Etes-vous prêts à consentir à des sacrifices ?
Y.D: Il faut intégrer cette éventualité dans nos esprits. Quand tu n’as plus de rentrées d’argent, c’est la masse salariale qui est la 1ère impactée. Cela n’a pas été le cas à Nancy, il faudrait que les aides arrivent du gouvernement et que la situation du huis clos ne s’éternise pas.
N.M: Il y a eu jusque-là une parfaite anticipation du club. Chez nous, la masse salariale n’est pas non plus énorme. Après, je le redis, il y a de l'incertitude, on ne maîtrise pas tout et on ne peut pas savoir ce que va nous réserver l’avenir.

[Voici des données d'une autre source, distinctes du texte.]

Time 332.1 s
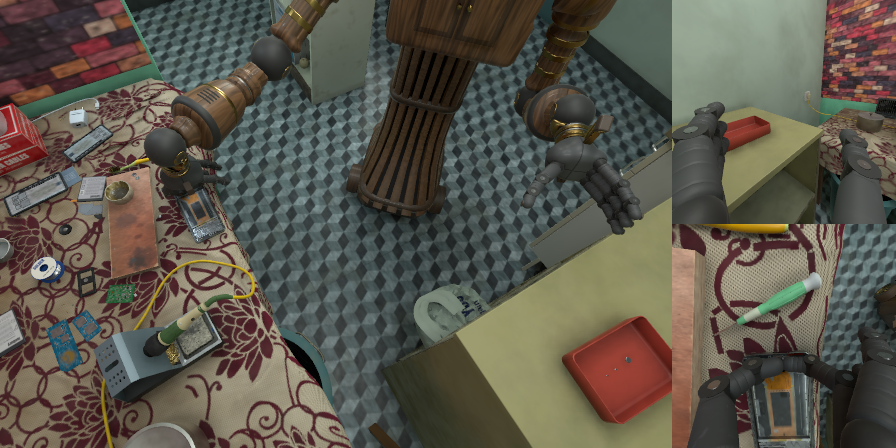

Nicolas Minne, un "ancien" de 25 ans qui marque des buts
Chez les Minne, c’est le plus jeune qui est le plus connu. Il y a deux semaines, Aymeric a intégré France A après n’avoir connu que des clubs de l’élite (Toulouse, Aix et désormais Nantes). Nicolas de 2 ans son aîné, n’envisage pas encore de faire valoir ses droits à la retraite. « Après Capella et Gutfreund, je suis le plus vieux de l’équipe de Sélestat ! L’année dernière, je suis arrivé avec un statut de cadre et en quelques mois, je passe pour un ancien. J’ai moi-même l’impression d’être plus âgé ! (rires). Mais cela ne me dérange pas, c’est plutôt une source de motivation. » D’autant que l’arrière gauche qui a évolué à ses débuts à Toulouse puis Créteil et Nice avant de rallier l’Alsace, est apprécié pour la précision de son tir. Ce n’est pas un hasard s’il est le meilleur réalisateur actuel de la Proligue avec 46 buts (dont 17 à 7m). « C’est vrai qu’à ce niveau, je suis plutôt sur la dynamique niçoise (215 buts en deux saisons). La saison dernière, j’ai traversé une longue période d’adaptation. A Nice, il y avait moins d’attente, le club venait juste de monter, les moyens et les objectifs étaient plus modestes. A Sélestat, il y a une vraie histoire avec d’illustres anciens donc forcément ici, il y a plus d’exigence. J’ai des responsabilités, l’entraîneur et mes partenaires me font confiance, me trouvent même transformé, je tire les penalties, je suis plus serein, plus appliqué, globalement, je pense avoir gagné en maturité. » Mais après quatre saisons en Proligue, après avoir goûté du bout des lèvres à l’élite à ses débuts, le natif de Melun ne vise-t-il pas l’excellence ? « C’est carrément mon objectif. Avec ou sans Sélestat, je n’en sais rien puisque je suis en fin de contrat. Je n’ai jamais caché que mon ambition était d’évoluer en Starligue, le club et mes partenaires le savent. » Pour retrouver Aymeric dans le sillage de quelques fratries célèbres qui ont su rayonner sur le championnat d’élite. « C’est ce qui me ferait le plus plaisir, surtout qu’on a évolué pas mal d’années ensemble et on se connaît plutôt bien ! (rires). » Oui mais où et surtout comment ? Comme adversaire ou partenaire ? « Il faut poser la question à Monsieur Pelletier et aux dirigeants de Nantes (sourires). » Le postulat est louable. A 25 ans, Nicolas Minne a sans doute une nouvelle aventure à construire.